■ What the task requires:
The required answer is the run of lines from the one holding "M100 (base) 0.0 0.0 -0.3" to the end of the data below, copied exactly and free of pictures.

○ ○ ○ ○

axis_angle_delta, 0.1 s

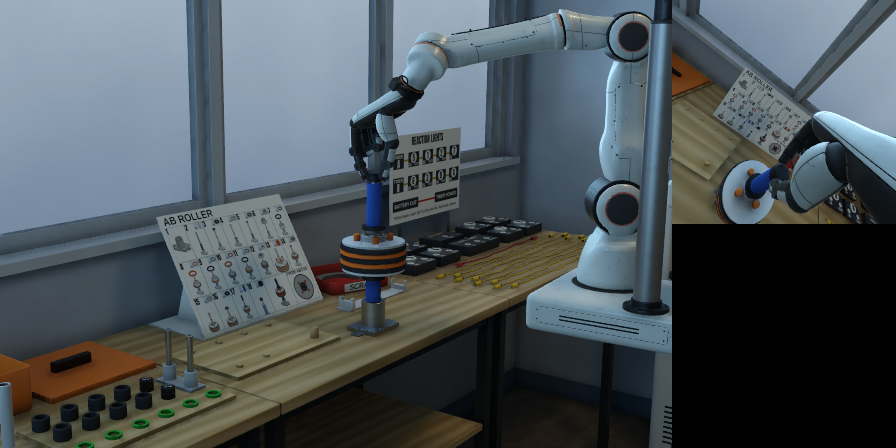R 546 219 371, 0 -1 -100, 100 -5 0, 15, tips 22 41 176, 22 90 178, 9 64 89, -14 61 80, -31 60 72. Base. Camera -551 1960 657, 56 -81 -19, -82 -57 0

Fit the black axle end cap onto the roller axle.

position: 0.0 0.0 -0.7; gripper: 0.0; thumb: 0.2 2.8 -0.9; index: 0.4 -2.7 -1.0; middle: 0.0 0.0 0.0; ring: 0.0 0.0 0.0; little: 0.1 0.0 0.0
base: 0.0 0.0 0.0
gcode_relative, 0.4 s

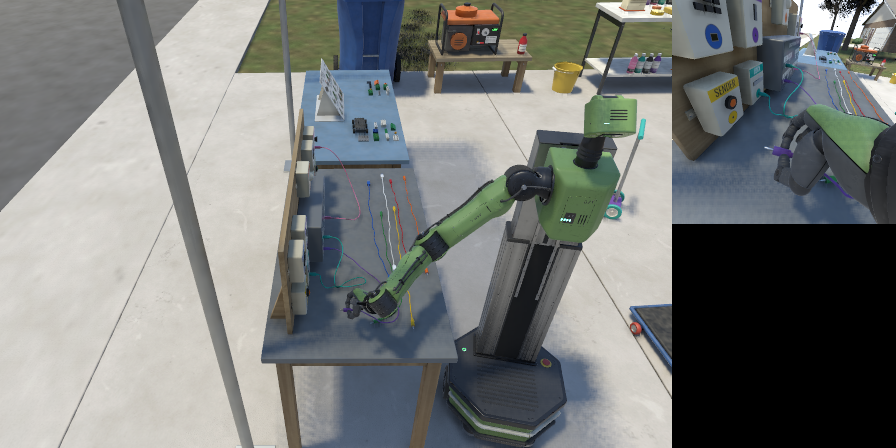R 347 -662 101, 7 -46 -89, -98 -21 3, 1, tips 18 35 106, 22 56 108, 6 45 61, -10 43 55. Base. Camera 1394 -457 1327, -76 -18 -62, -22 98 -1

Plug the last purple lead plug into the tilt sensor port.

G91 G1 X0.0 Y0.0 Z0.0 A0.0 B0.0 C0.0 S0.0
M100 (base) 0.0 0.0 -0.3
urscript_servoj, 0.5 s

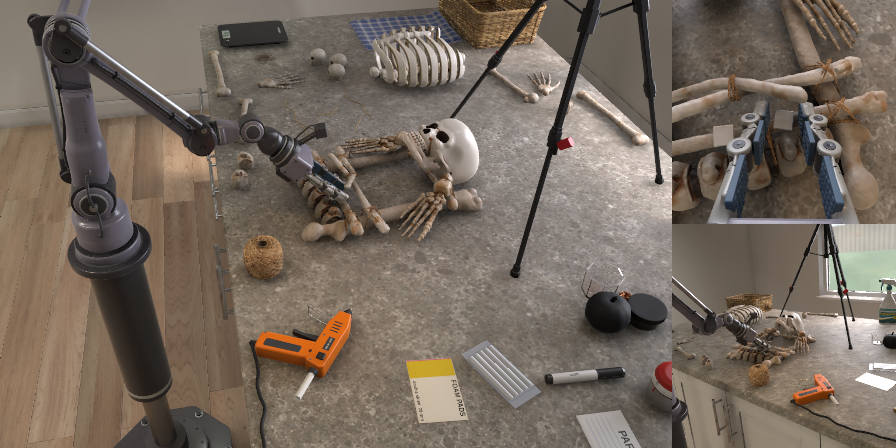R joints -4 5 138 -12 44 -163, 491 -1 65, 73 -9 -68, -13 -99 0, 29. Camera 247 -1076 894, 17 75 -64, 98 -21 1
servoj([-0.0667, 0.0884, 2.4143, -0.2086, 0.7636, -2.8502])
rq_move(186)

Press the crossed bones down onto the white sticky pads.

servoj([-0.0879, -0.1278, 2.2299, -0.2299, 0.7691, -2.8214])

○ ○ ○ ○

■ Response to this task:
M100 (base) 0.0 0.0 -0.3
urscript_servoj, 0.5 s

R joints -4 5 138 -12 44 -163, 491 -1 65, 73 -9 -68, -13 -99 0, 29. Camera 247 -1076 894, 17 75 -64, 98 -21 1
servoj([-0.0667, 0.0884, 2.4143, -0.2086, 0.7636, -2.8502])
rq_move(186)

Press the crossed bones down onto the white sticky pads.

servoj([-0.0879, -0.1278, 2.2299, -0.2299, 0.7691, -2.8214])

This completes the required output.